3

I have a vector of strings, say:

vect<-c("oxidor magnesio","oxido magnesio","oxido calcio", "oxidante","oxido calcio magnesio","magnesio oxido")

I'd like to find the occurences of both words, "oxido" and "magnesio". What I'm doing is

intersect(grep("\\boxido\\b",vect),grep("\\bmagnesio\\b",vect))

But,

  1. Question 1: is there any direct grep command to achieve it?
  2. Question 2: suppose I want to find occurrences of both words, but in a given order (say, for instance, "oxido" followed by "magnesio", so the correct answer would be 2 and 5). What would be the command?

Thanks,

Cyrus
  • 84,225
  • 14
  • 89
  • 153
PavoDive
  • 6,322
  • 2
  • 29
  • 55

1 Answers1

5

Edit.
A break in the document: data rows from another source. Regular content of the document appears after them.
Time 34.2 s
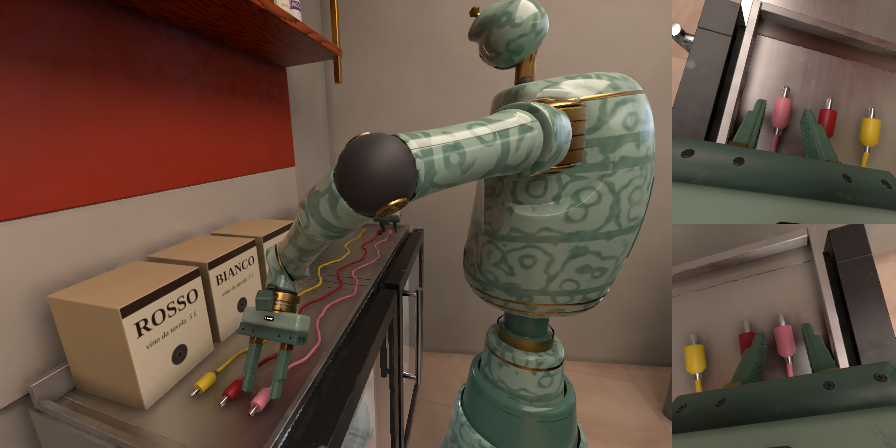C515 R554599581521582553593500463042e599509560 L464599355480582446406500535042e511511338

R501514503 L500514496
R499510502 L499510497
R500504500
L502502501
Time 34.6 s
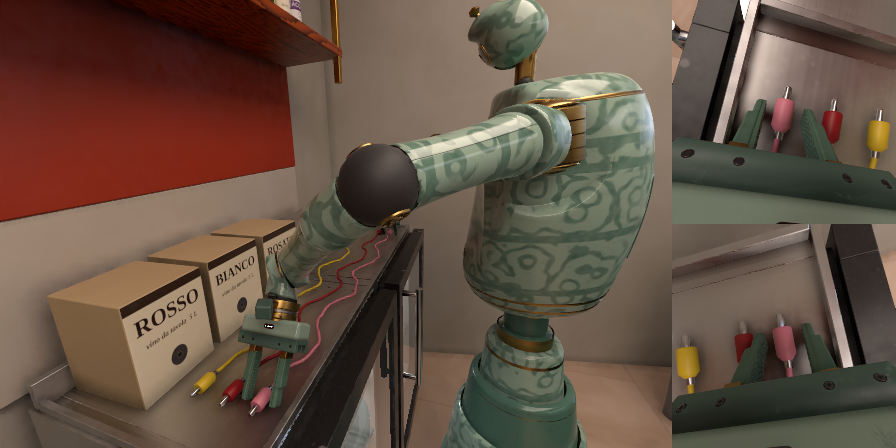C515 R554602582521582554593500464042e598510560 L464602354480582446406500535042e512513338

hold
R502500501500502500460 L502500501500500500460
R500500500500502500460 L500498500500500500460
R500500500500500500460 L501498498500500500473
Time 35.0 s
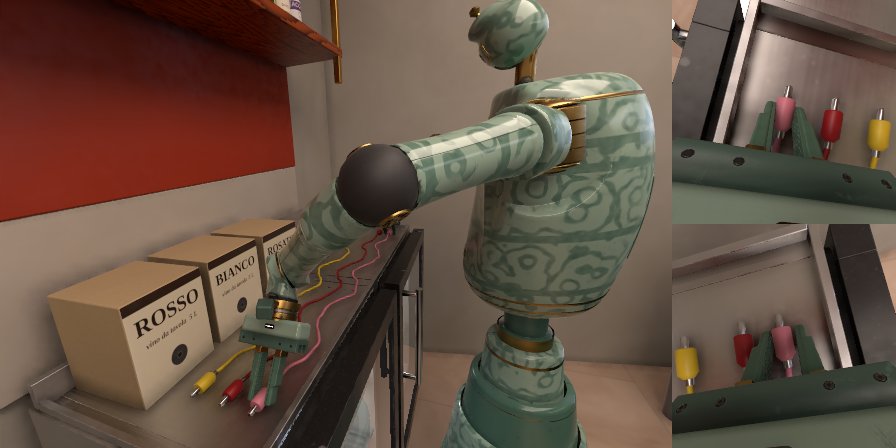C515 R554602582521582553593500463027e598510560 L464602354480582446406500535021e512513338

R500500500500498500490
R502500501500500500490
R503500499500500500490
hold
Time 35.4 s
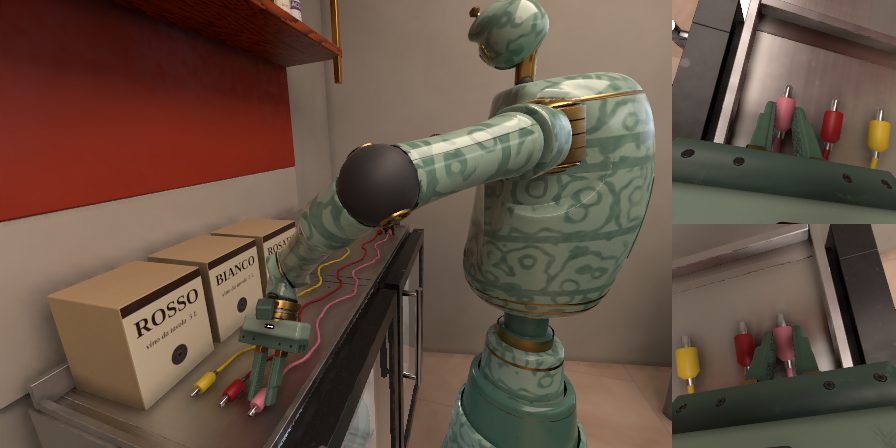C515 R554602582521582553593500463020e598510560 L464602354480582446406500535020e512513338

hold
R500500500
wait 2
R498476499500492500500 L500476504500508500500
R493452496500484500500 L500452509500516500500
Answer 1: I know that grepl is capable of that, e.g.:

> grepl("(?=.*\\boxido\\b)(?=.*\\bmagnesio\\b)", vect, perl = TRUE)
[1] FALSE  TRUE FALSE FALSE  TRUE  TRUE

Answer 2:

> grep("\\boxido\\b.*\\bmagnesio\\b",vect,v=T)
[1] "oxido magnesio"        "oxido calcio magnesio"
Alexey Ferapontov
  • 5,029
  • 4
  • 22
  • 39